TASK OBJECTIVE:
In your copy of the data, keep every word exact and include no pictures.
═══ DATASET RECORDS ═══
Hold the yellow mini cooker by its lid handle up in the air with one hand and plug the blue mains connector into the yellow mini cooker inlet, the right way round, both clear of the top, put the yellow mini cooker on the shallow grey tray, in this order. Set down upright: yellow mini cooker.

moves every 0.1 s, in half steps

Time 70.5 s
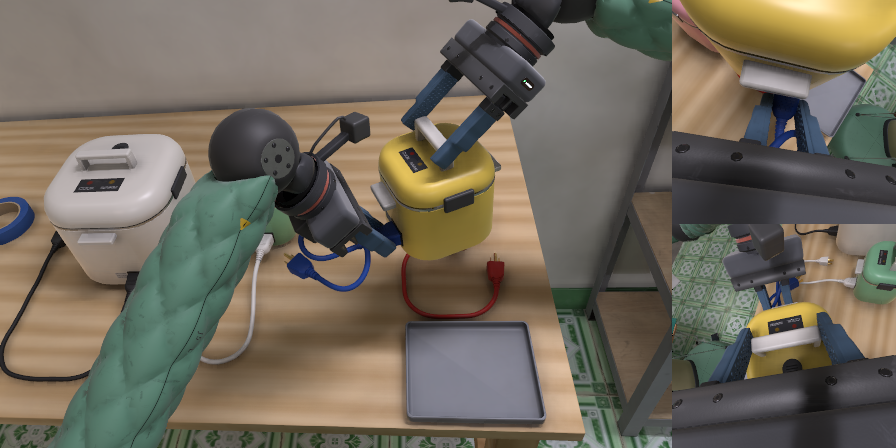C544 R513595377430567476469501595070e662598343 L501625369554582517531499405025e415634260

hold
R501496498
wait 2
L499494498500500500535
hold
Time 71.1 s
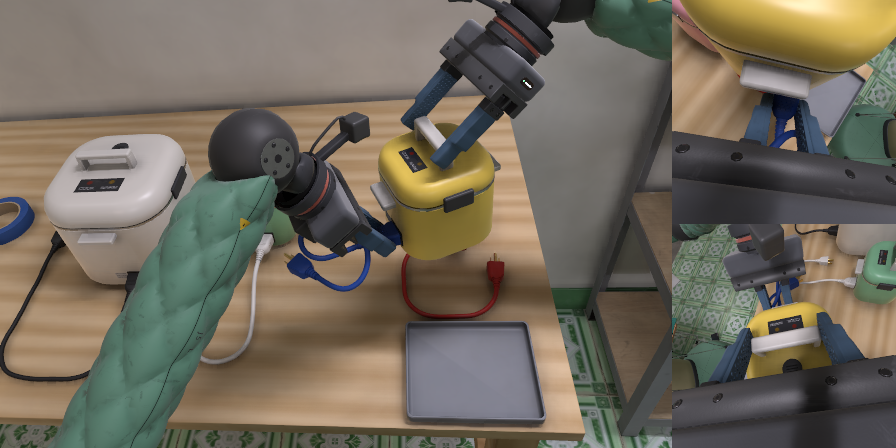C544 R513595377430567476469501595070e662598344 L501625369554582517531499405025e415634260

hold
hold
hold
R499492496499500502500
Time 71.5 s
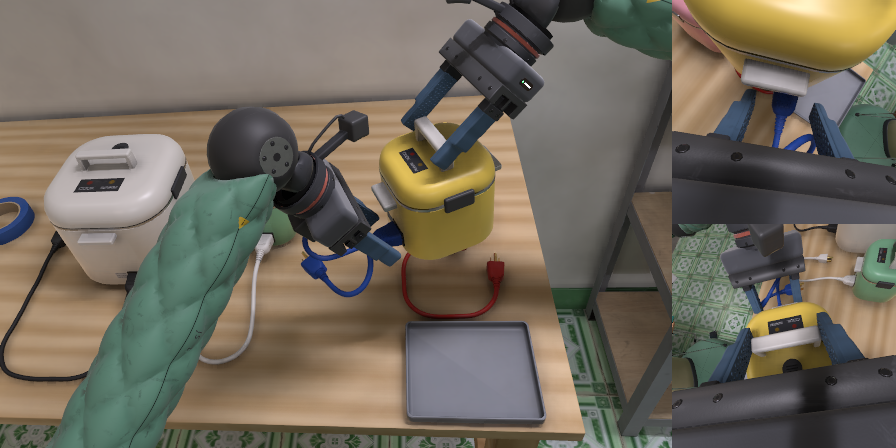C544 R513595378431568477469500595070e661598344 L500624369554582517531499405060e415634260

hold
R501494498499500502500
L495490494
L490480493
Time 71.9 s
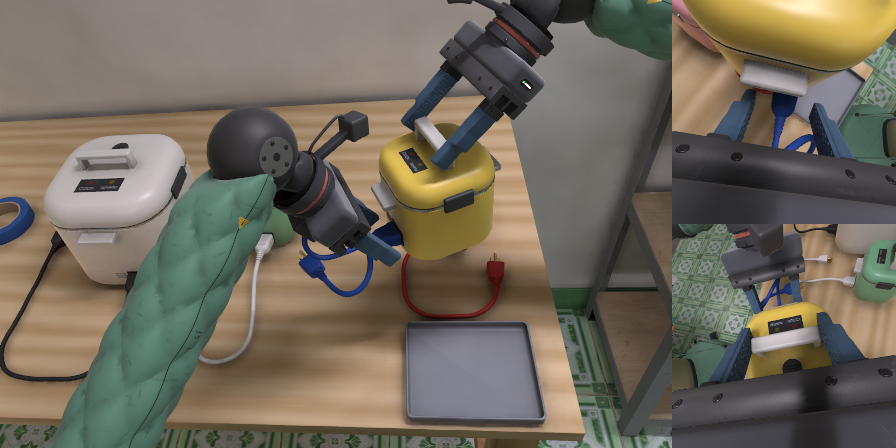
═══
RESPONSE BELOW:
Hold the yellow mini cooker by its lid handle up in the air with one hand and plug the blue mains connector into the yellow mini cooker inlet, the right way round, both clear of the top, put the yellow mini cooker on the shallow grey tray, in this order. Set down upright: yellow mini cooker.

moves every 0.1 s, in half steps

Time 70.5 s
C544 R513595377430567476469501595070e662598343 L501625369554582517531499405025e415634260

hold
R501496498
wait 2
L499494498500500500535
hold
Time 71.1 s
C544 R513595377430567476469501595070e662598344 L501625369554582517531499405025e415634260

hold
hold
hold
R499492496499500502500
Time 71.5 s
C544 R513595378431568477469500595070e661598344 L500624369554582517531499405060e415634260

hold
R501494498499500502500
L495490494
L490480493
Time 71.9 s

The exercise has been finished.